Empirical Selection of TopK and \(s\): \(K\) is determined by heatmap gaps and \(s\) via grid search; automated selection criteria are lacking.
Double-Edged Sword of Jailbreaking: Improving jailbreak success by modifying only 0.1% of weights highlights the vulnerability of attention-level safety mechanisms.
Outlook: Combining module discovery with more monosemantic feature dictionaries and automating \(K/s\) selection.
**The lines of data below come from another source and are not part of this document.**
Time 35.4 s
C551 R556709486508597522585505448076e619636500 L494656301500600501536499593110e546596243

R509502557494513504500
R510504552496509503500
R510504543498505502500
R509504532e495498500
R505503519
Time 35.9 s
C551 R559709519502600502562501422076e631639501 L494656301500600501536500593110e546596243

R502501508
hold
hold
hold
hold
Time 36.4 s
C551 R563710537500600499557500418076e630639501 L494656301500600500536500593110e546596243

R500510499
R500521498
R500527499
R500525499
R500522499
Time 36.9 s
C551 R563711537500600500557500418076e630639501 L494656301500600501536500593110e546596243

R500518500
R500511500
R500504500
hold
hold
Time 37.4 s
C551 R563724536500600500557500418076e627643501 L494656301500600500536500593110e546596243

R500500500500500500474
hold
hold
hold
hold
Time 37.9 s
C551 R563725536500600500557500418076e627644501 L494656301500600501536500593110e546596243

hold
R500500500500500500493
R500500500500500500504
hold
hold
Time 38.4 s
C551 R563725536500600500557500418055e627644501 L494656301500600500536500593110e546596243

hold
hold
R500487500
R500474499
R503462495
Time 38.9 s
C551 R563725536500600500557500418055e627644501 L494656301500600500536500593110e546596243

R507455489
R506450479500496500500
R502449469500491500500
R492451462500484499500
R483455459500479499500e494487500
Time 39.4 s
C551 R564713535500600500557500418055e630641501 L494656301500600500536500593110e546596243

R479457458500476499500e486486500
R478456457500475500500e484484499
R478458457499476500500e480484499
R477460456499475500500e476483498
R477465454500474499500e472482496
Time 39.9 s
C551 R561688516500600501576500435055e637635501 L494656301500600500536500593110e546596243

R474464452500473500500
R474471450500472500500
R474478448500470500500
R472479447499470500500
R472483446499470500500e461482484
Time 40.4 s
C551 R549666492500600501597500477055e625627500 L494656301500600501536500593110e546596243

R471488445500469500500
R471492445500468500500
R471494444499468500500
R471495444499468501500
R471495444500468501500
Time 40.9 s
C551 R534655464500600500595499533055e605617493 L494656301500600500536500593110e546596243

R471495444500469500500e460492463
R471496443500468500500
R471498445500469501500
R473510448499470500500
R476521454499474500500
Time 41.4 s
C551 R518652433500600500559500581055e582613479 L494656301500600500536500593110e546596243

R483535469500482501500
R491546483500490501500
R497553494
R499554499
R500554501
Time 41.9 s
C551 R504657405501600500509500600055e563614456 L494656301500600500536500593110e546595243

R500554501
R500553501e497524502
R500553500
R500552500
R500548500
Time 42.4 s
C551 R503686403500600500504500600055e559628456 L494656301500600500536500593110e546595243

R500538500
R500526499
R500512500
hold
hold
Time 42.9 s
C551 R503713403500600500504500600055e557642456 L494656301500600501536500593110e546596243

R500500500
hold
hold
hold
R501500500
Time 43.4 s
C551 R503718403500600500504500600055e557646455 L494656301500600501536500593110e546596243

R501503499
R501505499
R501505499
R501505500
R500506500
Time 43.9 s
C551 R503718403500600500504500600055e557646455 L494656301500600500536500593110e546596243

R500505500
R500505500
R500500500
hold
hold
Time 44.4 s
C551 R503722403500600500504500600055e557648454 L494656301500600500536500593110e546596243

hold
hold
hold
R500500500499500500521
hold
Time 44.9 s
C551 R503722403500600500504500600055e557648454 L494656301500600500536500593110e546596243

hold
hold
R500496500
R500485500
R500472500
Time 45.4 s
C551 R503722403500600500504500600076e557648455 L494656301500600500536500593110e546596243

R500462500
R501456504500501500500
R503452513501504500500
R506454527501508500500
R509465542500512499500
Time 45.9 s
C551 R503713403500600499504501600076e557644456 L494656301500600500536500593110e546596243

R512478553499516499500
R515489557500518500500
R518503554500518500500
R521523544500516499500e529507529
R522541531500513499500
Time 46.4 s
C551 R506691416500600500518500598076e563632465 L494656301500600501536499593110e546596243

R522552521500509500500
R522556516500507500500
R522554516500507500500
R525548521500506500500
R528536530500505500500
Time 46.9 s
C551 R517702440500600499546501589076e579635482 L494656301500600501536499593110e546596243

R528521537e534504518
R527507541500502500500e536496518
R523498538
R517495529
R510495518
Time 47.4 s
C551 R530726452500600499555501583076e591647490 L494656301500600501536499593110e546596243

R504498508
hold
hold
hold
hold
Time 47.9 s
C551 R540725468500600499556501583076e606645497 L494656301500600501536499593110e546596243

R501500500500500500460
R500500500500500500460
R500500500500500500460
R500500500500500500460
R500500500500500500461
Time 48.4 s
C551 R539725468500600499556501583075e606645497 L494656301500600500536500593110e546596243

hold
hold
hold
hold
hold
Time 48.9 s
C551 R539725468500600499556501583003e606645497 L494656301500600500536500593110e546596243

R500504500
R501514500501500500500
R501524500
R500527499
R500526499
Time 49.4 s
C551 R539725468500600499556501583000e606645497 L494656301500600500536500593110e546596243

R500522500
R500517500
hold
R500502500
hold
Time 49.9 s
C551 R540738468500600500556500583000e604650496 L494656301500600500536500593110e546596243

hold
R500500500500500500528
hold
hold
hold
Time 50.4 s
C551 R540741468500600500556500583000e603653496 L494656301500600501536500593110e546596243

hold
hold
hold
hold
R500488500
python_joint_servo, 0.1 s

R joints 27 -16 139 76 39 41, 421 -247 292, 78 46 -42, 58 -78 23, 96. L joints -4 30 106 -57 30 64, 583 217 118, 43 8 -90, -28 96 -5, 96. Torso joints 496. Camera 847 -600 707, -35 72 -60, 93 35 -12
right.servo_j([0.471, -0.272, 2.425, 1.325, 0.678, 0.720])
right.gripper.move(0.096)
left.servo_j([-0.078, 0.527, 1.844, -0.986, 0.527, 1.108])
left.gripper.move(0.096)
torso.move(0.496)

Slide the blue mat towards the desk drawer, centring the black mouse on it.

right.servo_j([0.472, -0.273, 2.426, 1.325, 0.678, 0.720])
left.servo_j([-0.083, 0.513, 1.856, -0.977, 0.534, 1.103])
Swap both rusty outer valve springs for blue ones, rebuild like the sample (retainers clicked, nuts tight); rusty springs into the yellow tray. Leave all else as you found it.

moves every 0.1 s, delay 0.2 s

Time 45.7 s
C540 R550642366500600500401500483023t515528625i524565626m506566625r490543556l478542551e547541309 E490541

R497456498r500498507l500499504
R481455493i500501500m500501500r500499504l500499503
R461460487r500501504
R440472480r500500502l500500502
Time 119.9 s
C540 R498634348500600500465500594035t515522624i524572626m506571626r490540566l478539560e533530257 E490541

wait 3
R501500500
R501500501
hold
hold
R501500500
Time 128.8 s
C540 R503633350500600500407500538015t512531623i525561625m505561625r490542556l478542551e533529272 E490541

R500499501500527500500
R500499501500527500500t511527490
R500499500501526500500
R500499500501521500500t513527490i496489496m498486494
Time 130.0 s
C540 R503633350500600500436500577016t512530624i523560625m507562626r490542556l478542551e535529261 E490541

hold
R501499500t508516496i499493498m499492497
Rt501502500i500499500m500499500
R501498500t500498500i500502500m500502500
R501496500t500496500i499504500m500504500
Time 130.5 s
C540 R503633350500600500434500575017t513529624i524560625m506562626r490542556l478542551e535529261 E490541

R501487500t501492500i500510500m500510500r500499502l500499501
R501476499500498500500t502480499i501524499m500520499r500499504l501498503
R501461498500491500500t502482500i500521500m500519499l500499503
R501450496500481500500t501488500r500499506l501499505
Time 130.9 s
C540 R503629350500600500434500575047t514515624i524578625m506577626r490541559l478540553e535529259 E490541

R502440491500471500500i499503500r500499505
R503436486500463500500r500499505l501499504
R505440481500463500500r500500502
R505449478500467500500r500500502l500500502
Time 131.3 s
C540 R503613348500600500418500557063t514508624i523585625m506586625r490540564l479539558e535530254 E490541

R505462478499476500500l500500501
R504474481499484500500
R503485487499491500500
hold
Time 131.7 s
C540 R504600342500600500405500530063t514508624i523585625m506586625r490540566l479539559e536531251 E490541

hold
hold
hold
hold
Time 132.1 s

MLP Attribution (ROME/MEMIT, Meng et al.): This work takes the opposite path, proving attention heads are effective carriers for knowledge localization, filling a gap in a field biased toward MLPs.
Residual Stream / Logit Lens (Elhage et al. 2021): The idea of comparing partial residual streams with concept vectors directly stems from these foundational works.
Vector Steering (Arditi et al. 2024): SAMI uses scalar scaling instead of static pre-computed vectors, proving stronger in jailbreaking and being prompt-agnostic.
Multilingual Mechanisms / Surface-Level Alignment: Provides new quantifiable evidence for late-layer translation mechanisms and the pre-training origin of knowledge.

Rating¶

Novelty: ⭐⭐⭐⭐⭐ A simple, universal pipeline for "Concept → Vector → TopK Heads → Scalar Intervention."
Experimental Thoroughness: ⭐⭐⭐⭐ Validated across four domains and multiple modalities, though it lacks extensive quantitative comparison with alternative attribution baselines.
Writing Quality: ⭐⭐⭐⭐ Logical progression from residual streams to SAMI is clear and well-illustrated.
Value: ⭐⭐⭐⭐⭐ A practical tool for control (reasoning, language) and a significant contribution to AI safety by revealing attention-level vulnerabilities.